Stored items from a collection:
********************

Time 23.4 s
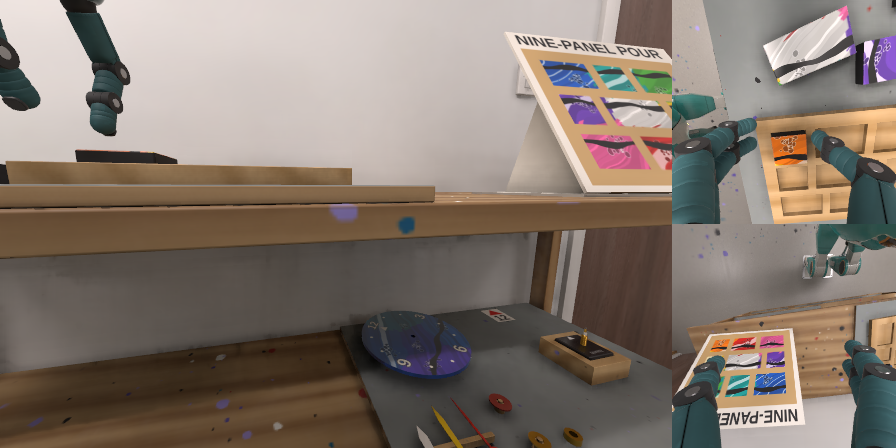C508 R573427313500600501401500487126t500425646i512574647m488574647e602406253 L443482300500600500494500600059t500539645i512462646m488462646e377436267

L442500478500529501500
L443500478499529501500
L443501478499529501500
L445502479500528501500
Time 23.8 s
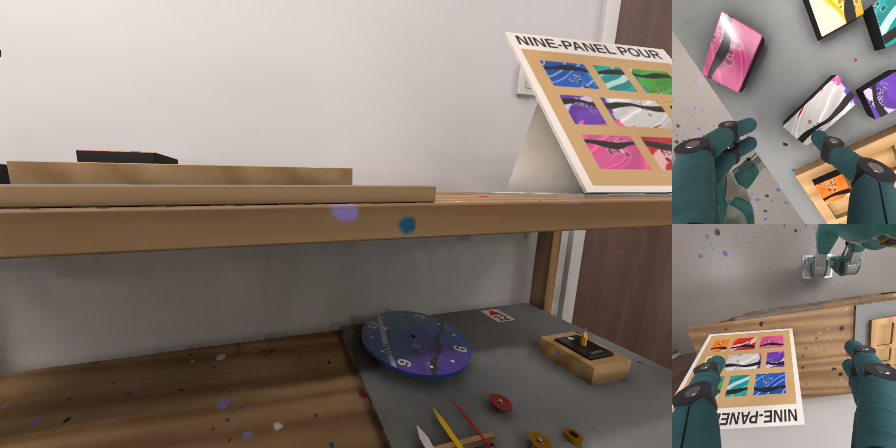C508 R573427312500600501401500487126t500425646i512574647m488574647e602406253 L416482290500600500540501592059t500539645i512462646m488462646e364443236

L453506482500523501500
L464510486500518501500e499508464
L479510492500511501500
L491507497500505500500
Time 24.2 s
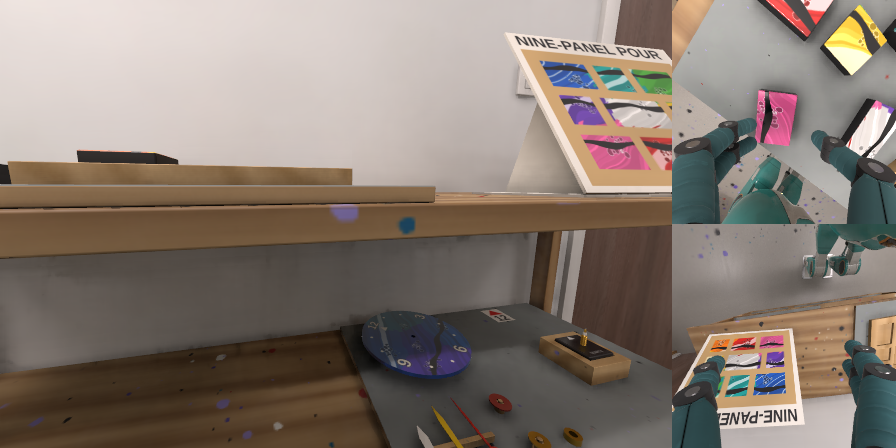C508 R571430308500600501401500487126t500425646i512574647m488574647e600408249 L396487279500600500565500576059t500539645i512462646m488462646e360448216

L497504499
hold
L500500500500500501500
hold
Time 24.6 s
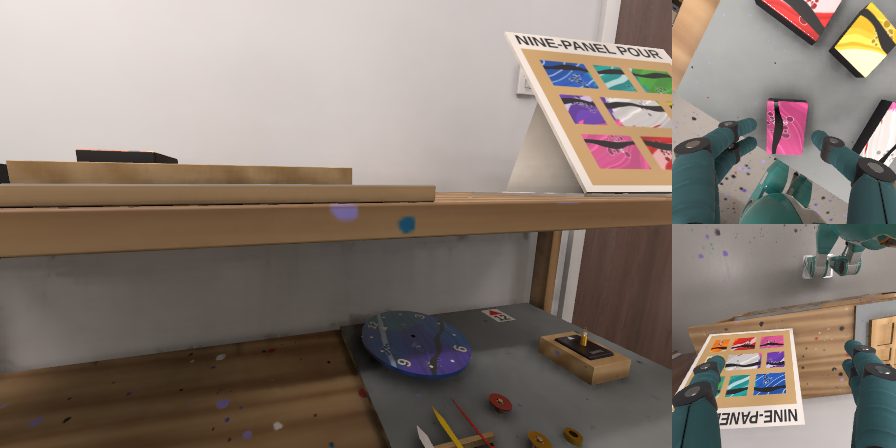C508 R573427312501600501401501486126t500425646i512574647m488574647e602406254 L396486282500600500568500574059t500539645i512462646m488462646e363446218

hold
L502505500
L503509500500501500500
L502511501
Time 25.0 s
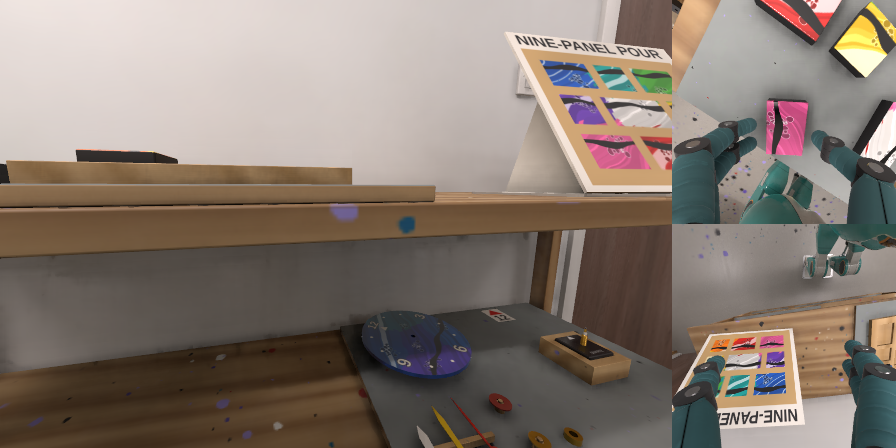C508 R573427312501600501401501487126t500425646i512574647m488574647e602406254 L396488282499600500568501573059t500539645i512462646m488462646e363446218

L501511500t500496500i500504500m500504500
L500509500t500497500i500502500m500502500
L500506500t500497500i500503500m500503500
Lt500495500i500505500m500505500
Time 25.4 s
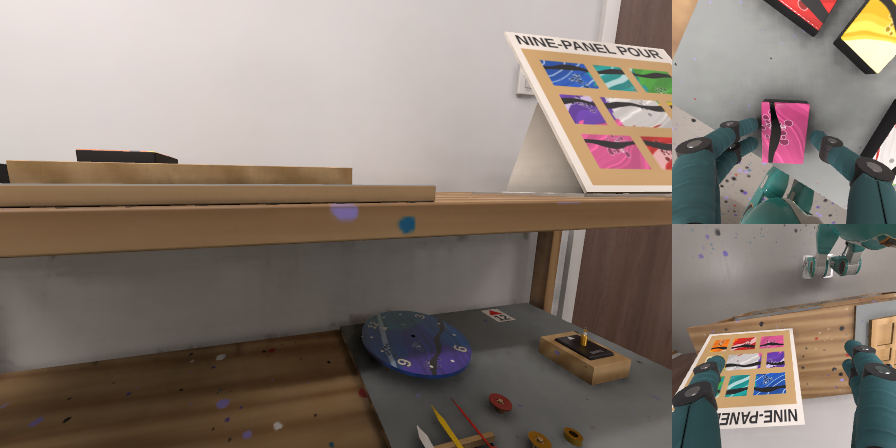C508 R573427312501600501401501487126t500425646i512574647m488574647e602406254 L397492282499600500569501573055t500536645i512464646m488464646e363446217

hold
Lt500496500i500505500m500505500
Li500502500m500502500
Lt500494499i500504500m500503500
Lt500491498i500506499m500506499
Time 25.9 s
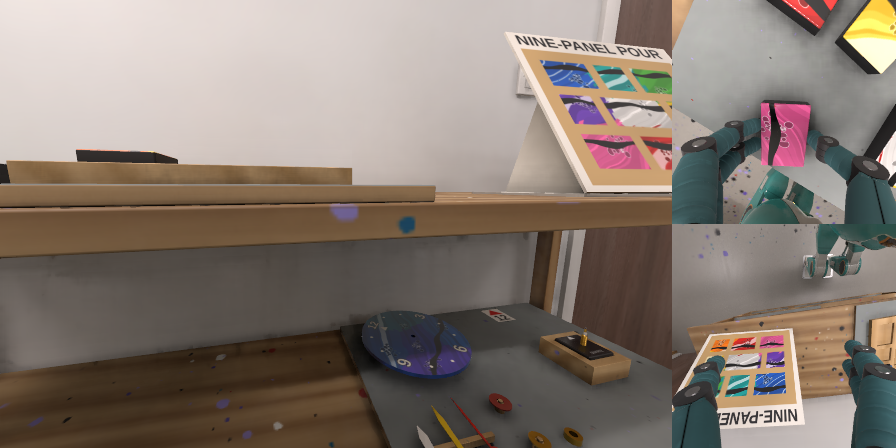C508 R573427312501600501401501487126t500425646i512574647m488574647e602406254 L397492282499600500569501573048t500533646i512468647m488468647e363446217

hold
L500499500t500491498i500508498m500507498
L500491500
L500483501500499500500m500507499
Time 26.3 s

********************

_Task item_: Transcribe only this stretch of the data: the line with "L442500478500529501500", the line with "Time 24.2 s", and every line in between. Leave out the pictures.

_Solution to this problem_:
L442500478500529501500
L443500478499529501500
L443501478499529501500
L445502479500528501500
Time 23.8 s
C508 R573427312500600501401500487126t500425646i512574647m488574647e602406253 L416482290500600500540501592059t500539645i512462646m488462646e364443236

L453506482500523501500
L464510486500518501500e499508464
L479510492500511501500
L491507497500505500500
Time 24.2 s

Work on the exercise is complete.